Se trata, como bien podemos ver, de documentos redactados para una propaganda de masa. Sin duda alguna, estos conceptos se podrán pulir y sofisticar entre las manos de los peritos juristas de la Junta. Por burdos que sean, estos conceptos representan perfectamente la trama de los mensajes unilaterales a los que la retórica predominante ha acostumbrado al público a partir del 11 de septiembre de 1973.

"El país necesita un gobierno autoritario y austero en que se tenga confianza moral para aplicar una profunda política de rectificación [...]. Los marxistas han creado la imagen del jefe de empresa explotador. Nosotros estamos convencidos de que el mundo avanza hacia una integración que no tiene nada que ver con esa imagen de mezquindad, explotación y egoísmo. Estamos interesados fundamentalmente en luchar por una empresa flexible y dinámica, en la que cada uno, cualquiera que sea la función que realice, pueda sentirse como parte de un trabajo común".

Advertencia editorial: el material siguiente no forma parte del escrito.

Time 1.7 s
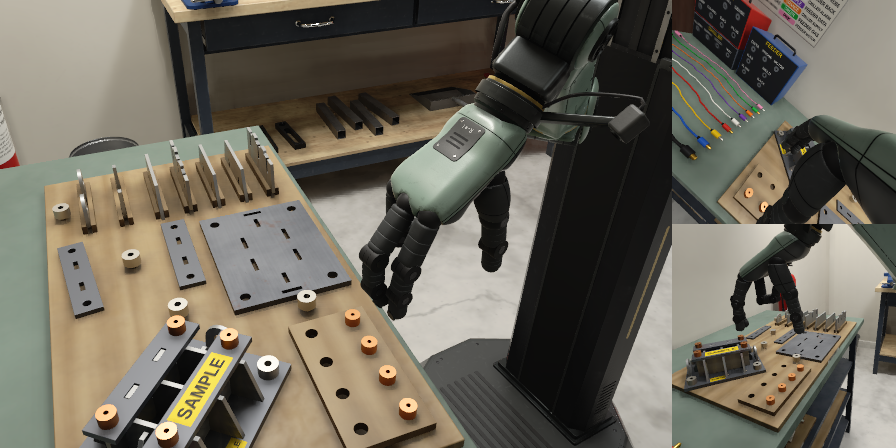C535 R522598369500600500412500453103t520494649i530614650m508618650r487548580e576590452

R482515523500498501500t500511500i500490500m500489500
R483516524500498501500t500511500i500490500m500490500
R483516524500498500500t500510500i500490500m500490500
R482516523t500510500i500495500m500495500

Y así sucesivamente, mientras que en las minas de cobre El Teniente, por ejemplo, se ha dejado sin empleo a más del 20% de los obreros...

La burguesía chilena quiere volver al viejo sueño de Diego Portales de los años treinta del pasado siglo. Ese padre de la "nacionalidad chilena" fue el que escribió en esa fecha:

"La República es el sistema que debemos adoptar. Pero ¿saben cómo la concibo para este país? Como un gobierno fuerte y centralizador cuyos hombres sean verdaderos modelos de virtud y patriotismo, para que de ese modo puedan atraer hacia el camino del orden y las virtudes a todos los ciudadanos [...].

El sentido y el amor al orden que manifiestan todas las clases del Estado constituyen una barrera inexpugnable contra la cual chocarán y se aplastarán los proyectos de los desorganizadores incorregibles que no desean buscar otra vía para mejorar su suerte, que no sea la del desorden, la ruina de las instituciones y la gente decente, y la posesión de empleos que no son capaces de desempeñar fiel y dignamente."

En ese legalismo ilegal, todavía tienen tiempo para pensar en una nueva constitución. Una nueva constitución que, con una terminología "moderna, orgánica y funcional" de la tecnocracia, en realidad no es más que una especie de teocracia que se niega a confesar sus bases metafísico-religiosas. Los generales, aplicando la utopía de su clase dominante, se ven reducidos a privar de toda viabilidad su proyecto de modernización capitalista. Deseando fijar en un sistema político, como si fuera para la eternidad, su efímera victoria sobre el proletariado, relegan la economía a un segundo plano, y dejan así apartadas a las clases en que descansa el proceso de acumulación capitalista. ¿Podrán hacerlo durante mucho tiempo?


Notas.

1. Víctor Brodersohn: Consideraciones sobre el carácter dependiente de la burguesía industrial chilena. Santiago de Chile, Ceso, 1969, p, 3.